Bescheinigt der Betriebsarzt die Notwendigkeit einer Computerbrille, trägt das Unternehmen die Kosten dafür. FOTO: ddp
Dortmund. Wer im Job regelmäßig am Computer arbeitet und dafür eine spezielle Bildschirmbrille braucht, muss sie nicht selbst bezahlen. Die Kosten dafür übernimmt der Arbeitgeber. dpa/cm

Darauf weist Jörg Feldmann von der Bundesanstalt für Arbeitsschutz und Arbeitsmedizin hin. Das ergebe sich aus Paragraf drei des Arbeitsschutzgesetzes. Eine Bildschirmbrille ist auf die besonderen Anforderungen bei der Arbeit am Computer abgestimmt.
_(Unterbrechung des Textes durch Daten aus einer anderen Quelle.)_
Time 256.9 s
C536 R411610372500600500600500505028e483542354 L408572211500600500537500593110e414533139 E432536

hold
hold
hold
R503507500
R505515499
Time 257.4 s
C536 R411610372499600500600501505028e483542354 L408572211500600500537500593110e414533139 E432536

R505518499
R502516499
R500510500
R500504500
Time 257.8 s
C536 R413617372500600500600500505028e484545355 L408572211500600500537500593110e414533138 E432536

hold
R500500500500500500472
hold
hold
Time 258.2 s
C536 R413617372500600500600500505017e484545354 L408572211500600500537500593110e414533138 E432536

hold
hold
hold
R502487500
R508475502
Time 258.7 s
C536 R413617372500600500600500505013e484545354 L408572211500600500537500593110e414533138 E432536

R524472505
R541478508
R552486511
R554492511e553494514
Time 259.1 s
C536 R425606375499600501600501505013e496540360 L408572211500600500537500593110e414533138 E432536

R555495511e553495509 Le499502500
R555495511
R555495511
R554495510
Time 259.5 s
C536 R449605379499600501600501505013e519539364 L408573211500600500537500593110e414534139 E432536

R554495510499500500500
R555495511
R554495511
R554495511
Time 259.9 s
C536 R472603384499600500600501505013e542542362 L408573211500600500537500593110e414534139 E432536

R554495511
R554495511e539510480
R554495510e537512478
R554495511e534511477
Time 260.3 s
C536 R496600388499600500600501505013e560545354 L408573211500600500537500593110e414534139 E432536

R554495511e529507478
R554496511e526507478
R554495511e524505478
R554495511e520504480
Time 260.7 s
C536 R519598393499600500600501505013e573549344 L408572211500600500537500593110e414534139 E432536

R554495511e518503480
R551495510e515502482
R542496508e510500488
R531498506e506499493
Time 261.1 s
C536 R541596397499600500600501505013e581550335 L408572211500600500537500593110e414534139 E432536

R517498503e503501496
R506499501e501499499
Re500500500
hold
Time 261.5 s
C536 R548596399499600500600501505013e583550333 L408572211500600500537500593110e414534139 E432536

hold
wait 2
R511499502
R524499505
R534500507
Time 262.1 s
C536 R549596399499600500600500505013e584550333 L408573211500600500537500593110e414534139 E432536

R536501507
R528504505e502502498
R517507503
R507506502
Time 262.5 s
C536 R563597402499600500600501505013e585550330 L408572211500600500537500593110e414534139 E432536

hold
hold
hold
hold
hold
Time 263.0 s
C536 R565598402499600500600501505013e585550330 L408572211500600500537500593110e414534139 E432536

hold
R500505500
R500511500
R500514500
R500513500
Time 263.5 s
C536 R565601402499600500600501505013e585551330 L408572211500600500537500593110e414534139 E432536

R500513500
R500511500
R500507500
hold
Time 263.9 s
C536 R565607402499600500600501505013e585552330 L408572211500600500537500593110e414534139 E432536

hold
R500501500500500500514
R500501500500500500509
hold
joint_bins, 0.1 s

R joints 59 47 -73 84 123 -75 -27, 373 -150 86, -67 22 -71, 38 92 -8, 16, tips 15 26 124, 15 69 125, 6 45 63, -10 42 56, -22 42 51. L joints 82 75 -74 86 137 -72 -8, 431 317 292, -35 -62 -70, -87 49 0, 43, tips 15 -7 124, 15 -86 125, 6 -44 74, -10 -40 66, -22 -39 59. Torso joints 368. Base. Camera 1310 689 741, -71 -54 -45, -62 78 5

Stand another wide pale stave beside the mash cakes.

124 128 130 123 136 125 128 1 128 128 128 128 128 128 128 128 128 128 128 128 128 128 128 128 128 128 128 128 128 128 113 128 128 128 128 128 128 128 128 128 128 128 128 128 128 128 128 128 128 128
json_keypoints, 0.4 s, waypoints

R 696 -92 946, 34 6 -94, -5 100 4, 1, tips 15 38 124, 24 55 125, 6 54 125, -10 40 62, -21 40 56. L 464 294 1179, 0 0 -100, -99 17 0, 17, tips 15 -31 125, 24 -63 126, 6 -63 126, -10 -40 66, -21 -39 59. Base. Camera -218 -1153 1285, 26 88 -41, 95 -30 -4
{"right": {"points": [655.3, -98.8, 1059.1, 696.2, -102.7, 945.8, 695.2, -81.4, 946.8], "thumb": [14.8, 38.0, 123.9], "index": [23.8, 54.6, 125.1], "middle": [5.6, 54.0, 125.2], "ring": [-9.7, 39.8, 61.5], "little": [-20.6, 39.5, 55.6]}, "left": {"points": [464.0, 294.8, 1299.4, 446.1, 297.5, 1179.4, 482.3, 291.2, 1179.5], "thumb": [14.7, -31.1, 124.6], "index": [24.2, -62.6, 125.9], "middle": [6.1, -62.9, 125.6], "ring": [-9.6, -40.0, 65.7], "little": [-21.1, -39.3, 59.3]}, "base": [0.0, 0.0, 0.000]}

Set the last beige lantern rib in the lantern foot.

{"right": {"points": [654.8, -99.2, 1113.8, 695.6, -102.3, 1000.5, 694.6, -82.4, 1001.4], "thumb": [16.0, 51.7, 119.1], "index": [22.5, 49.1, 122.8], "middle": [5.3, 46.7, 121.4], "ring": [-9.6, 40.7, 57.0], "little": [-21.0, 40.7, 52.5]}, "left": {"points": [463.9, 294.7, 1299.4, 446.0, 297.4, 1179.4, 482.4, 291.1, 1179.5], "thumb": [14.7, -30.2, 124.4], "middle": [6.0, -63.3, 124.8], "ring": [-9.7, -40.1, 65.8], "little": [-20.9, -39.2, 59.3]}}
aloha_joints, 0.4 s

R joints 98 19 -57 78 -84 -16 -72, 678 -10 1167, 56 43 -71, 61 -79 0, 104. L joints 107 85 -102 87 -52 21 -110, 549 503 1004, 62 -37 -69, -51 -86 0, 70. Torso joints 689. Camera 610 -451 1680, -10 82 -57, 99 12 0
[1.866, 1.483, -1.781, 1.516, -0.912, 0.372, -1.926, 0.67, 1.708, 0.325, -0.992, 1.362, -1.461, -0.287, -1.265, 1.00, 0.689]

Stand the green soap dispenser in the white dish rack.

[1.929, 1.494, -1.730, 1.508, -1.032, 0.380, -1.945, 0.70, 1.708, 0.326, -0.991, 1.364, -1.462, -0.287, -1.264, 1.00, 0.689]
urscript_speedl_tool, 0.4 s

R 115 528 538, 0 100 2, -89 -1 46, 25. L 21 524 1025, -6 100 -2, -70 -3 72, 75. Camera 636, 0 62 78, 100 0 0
Bei Fragen zum detaillierten Vorgehen wenden Arbeitnehmer sich am besten an den Betriebsarzt. Er muss bescheinigen, dass eine Brille für die Arbeit zwingend erforderlich ist. Mitarbeiter haben dabei aber keinen Anspruch auf besondere Brillengestelle oder Gläser und müssen sich mit der einfachsten Variante zufriedengeben. Außerdem gehört die Brille dann dem Arbeitgeber, und theoretisch kann er verlangen, dass sie am Arbeitsplatz bleibt.

Der Arbeitgeber sei aber nicht dazu verpflichtet, jedem, der kurzsichtig ist und am Computer arbeitet, eine Brille zu bezahlen, sagt Nathalie Oberthür, Fachanwältin für Arbeitsrecht aus Köln. Manchmal bekommen Mitarbeiter aber einen Zuschuss. Es lohnt sich deshalb durchaus zu fragen, wie in der Firma die Regelungen sind.